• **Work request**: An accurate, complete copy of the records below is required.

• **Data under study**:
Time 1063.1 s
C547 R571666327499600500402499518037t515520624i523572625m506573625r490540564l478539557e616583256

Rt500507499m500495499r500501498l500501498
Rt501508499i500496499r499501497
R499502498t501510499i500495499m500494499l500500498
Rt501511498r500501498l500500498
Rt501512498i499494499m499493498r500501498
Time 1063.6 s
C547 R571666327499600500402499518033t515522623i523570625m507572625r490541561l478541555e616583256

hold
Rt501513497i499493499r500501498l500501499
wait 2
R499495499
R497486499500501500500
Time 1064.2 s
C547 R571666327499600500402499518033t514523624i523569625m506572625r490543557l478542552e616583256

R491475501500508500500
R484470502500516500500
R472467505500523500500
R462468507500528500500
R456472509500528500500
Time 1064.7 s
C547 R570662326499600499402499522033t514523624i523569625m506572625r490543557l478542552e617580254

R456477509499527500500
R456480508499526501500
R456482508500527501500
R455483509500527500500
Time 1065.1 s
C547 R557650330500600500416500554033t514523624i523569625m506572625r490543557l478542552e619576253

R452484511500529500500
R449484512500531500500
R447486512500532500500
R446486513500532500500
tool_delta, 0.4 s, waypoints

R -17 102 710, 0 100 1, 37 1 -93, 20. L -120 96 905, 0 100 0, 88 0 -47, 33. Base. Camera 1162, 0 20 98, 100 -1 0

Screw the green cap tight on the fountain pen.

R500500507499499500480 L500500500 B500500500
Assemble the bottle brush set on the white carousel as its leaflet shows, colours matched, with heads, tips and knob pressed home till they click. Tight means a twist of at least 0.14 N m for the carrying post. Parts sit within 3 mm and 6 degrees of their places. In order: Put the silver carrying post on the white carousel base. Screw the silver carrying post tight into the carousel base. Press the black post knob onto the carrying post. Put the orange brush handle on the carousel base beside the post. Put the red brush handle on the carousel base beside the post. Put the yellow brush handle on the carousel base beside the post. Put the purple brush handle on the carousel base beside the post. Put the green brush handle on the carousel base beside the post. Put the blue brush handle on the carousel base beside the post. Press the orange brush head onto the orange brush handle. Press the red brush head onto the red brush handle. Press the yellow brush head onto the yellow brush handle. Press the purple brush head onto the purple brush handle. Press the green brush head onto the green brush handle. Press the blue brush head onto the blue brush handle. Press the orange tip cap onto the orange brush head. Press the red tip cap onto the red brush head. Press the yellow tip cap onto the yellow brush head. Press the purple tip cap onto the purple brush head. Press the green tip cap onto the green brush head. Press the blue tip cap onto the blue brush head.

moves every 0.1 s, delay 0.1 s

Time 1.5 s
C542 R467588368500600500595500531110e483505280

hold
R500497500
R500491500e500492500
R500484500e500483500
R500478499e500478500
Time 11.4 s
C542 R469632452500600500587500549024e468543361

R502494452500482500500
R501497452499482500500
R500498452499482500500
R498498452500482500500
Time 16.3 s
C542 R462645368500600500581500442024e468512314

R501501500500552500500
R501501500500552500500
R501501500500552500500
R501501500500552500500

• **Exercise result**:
Time 1063.1 s
C547 R571666327499600500402499518037t515520624i523572625m506573625r490540564l478539557e616583256

Rt500507499m500495499r500501498l500501498
Rt501508499i500496499r499501497
R499502498t501510499i500495499m500494499l500500498
Rt501511498r500501498l500500498
Rt501512498i499494499m499493498r500501498
Time 1063.6 s
C547 R571666327499600500402499518033t515522623i523570625m507572625r490541561l478541555e616583256

hold
Rt501513497i499493499r500501498l500501499
wait 2
R499495499
R497486499500501500500
Time 1064.2 s
C547 R571666327499600500402499518033t514523624i523569625m506572625r490543557l478542552e616583256

R491475501500508500500
R484470502500516500500
R472467505500523500500
R462468507500528500500
R456472509500528500500
Time 1064.7 s
C547 R570662326499600499402499522033t514523624i523569625m506572625r490543557l478542552e617580254

R456477509499527500500
R456480508499526501500
R456482508500527501500
R455483509500527500500
Time 1065.1 s
C547 R557650330500600500416500554033t514523624i523569625m506572625r490543557l478542552e619576253

R452484511500529500500
R449484512500531500500
R447486512500532500500
R446486513500532500500
tool_delta, 0.4 s, waypoints

R -17 102 710, 0 100 1, 37 1 -93, 20. L -120 96 905, 0 100 0, 88 0 -47, 33. Base. Camera 1162, 0 20 98, 100 -1 0

Screw the green cap tight on the fountain pen.

R500500507499499500480 L500500500 B500500500
Assemble the bottle brush set on the white carousel as its leaflet shows, colours matched, with heads, tips and knob pressed home till they click. Tight means a twist of at least 0.14 N m for the carrying post. Parts sit within 3 mm and 6 degrees of their places. In order: Put the silver carrying post on the white carousel base. Screw the silver carrying post tight into the carousel base. Press the black post knob onto the carrying post. Put the orange brush handle on the carousel base beside the post. Put the red brush handle on the carousel base beside the post. Put the yellow brush handle on the carousel base beside the post. Put the purple brush handle on the carousel base beside the post. Put the green brush handle on the carousel base beside the post. Put the blue brush handle on the carousel base beside the post. Press the orange brush head onto the orange brush handle. Press the red brush head onto the red brush handle. Press the yellow brush head onto the yellow brush handle. Press the purple brush head onto the purple brush handle. Press the green brush head onto the green brush handle. Press the blue brush head onto the blue brush handle. Press the orange tip cap onto the orange brush head. Press the red tip cap onto the red brush head. Press the yellow tip cap onto the yellow brush head. Press the purple tip cap onto the purple brush head. Press the green tip cap onto the green brush head. Press the blue tip cap onto the blue brush head.

moves every 0.1 s, delay 0.1 s

Time 1.5 s
C542 R467588368500600500595500531110e483505280

hold
R500497500
R500491500e500492500
R500484500e500483500
R500478499e500478500
Time 11.4 s
C542 R469632452500600500587500549024e468543361

R502494452500482500500
R501497452499482500500
R500498452499482500500
R498498452500482500500
Time 16.3 s
C542 R462645368500600500581500442024e468512314

R501501500500552500500
R501501500500552500500
R501501500500552500500
R501501500500552500500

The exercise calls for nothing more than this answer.